Brooklyn, NY: Peanut Books, 2013. 82 pages. ISBN-13: 978-0615792484. DOI: 10.21983/P3.0030.1.00. OPEN-ACCESS e-book and $18.00 in print: paperbound/5.75 X 11 in.


I remember hearing a story that might not be true: Isak Dinesen eating nothing but white grapes, oysters, and Chardonnay until she died, presumably in a fur coat. This book knows everything I love about that story—but no way no how is it going down like that.

~ Lucy Corin, author of One Hundred Apocalypses and Other Apocalypses (McSweeney’s, 2013)

We have been missing poems like these for a long time.  It’s as if one were overhearing the grotesque and beloved “Matthew mighty-grain-of-salt O’Connor” coming through James Merrill’s Ouija board. Michael Snediker is one of the most original and affecting poets of his generation.

~ Daniel Tiffany, author of Neptune Park (Omnidawn, 2013)

Imagine Roland Barthes & Wayne Koestenbaum & Proust & the Family Guy holding hands in a perfectly spiked smoothie. Oh, and throw in lots of Gloria Swanson on mescaline.

~ Adam Fitzgerald, author of The Late Parade: Poems and editor of MAGGY Poetry Magazine

The Apartment of Tragic Appliances: Poems

The Apartment of Tragic Appliances Listed as a Finalist for a 2013 Literary Lambda Award (Gay Poetry)! 

The Apartment of Tragic Appliances is a literal place in which a hapless, portable dishwasher “heats residue only to reimagine cleanliness as an art project,” a recalcitrant microwave neglects to heat, and a refrigerator dies an inconvenient, bulky death. It is also that psychic space in which we consider our loneliness, our wandering hearts, our unpacked boxes, our vulgar desires.

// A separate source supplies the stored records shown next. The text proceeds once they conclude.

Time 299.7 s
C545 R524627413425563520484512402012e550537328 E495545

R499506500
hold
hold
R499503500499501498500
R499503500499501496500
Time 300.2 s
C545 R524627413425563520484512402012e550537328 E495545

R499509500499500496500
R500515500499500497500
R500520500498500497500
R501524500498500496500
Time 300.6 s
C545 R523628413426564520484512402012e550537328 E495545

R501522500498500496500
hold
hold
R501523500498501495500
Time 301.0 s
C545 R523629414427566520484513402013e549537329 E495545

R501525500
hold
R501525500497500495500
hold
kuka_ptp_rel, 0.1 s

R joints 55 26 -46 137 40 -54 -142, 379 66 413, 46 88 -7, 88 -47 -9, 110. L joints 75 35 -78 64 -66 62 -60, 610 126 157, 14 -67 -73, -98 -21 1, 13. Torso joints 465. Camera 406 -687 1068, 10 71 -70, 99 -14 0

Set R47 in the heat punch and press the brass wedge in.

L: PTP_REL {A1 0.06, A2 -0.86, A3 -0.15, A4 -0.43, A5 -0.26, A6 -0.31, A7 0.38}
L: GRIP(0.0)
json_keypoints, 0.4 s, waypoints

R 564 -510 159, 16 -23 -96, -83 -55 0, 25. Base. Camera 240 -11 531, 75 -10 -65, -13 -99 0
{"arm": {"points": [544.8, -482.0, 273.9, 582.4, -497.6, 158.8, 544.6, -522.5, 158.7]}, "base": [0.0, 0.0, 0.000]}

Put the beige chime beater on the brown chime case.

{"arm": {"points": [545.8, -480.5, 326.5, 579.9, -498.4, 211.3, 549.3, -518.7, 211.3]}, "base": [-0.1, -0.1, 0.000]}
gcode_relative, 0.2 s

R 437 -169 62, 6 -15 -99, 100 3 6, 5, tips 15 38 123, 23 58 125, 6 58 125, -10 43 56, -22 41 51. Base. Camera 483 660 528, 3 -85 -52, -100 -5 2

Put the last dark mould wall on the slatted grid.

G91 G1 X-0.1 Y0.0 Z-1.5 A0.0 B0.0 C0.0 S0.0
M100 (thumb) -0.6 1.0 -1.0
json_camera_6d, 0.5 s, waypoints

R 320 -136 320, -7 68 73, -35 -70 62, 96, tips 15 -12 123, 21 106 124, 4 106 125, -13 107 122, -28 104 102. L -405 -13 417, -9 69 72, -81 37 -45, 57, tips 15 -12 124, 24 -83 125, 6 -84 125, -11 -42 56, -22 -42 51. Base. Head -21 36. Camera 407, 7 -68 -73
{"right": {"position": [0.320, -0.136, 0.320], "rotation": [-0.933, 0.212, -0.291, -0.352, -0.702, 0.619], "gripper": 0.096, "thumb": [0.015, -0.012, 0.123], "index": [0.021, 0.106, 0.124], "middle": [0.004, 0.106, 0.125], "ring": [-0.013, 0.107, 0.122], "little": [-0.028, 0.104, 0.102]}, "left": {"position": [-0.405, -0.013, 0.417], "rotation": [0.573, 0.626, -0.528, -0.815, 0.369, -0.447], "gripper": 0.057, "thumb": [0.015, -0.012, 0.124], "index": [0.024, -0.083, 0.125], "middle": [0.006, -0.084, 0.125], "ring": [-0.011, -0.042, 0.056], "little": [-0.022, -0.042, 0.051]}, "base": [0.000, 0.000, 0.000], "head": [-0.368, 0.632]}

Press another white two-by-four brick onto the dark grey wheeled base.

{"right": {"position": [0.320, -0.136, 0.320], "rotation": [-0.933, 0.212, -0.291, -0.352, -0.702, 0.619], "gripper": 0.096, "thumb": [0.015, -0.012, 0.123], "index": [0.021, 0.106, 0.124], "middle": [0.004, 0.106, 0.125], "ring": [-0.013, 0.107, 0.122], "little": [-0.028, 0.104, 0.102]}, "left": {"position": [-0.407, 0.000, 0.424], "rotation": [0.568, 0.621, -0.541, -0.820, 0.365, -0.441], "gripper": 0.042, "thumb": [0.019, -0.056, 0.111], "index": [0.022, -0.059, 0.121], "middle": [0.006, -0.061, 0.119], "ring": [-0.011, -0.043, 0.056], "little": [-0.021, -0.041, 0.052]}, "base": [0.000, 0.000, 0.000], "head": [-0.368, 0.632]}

In Queer Optimism: Lyric Personhood and Other Felicitous Persuasions (Minnesota, 2007), Michael Snediker worked “in the interests of felicity” to undermine the ways in which queer theory customarily privileges shame and melancholy. Here, in his first full-length collection of poetry, he undertakes a similar upending of expectation, acknowledging “gay sadness” but refusing to fall fully under its sway. The demi-tragedies of daily life are recounted by a voice that is variously wistful, giddy, bawdy, silly, and tart.

Along the way, Michael Snediker sets off an impressive pyrotechnic display of literary allusion, drawing on the superstars of the Western canon (think: Virgil, Racine, Proust, James, Wharton, Tennessee Williams) and of popular culture (Lucille Ball, John Travolta, Alex Trebek).

Buyer beware: In these pages you will not find advice on how to feng shui your duplex or tame a Cuisinart run amok. Instead, you will find something far rarer: a book of poetic sustenance. As Daniel Tiffany observes, “We have been missing poems like these for a long time.”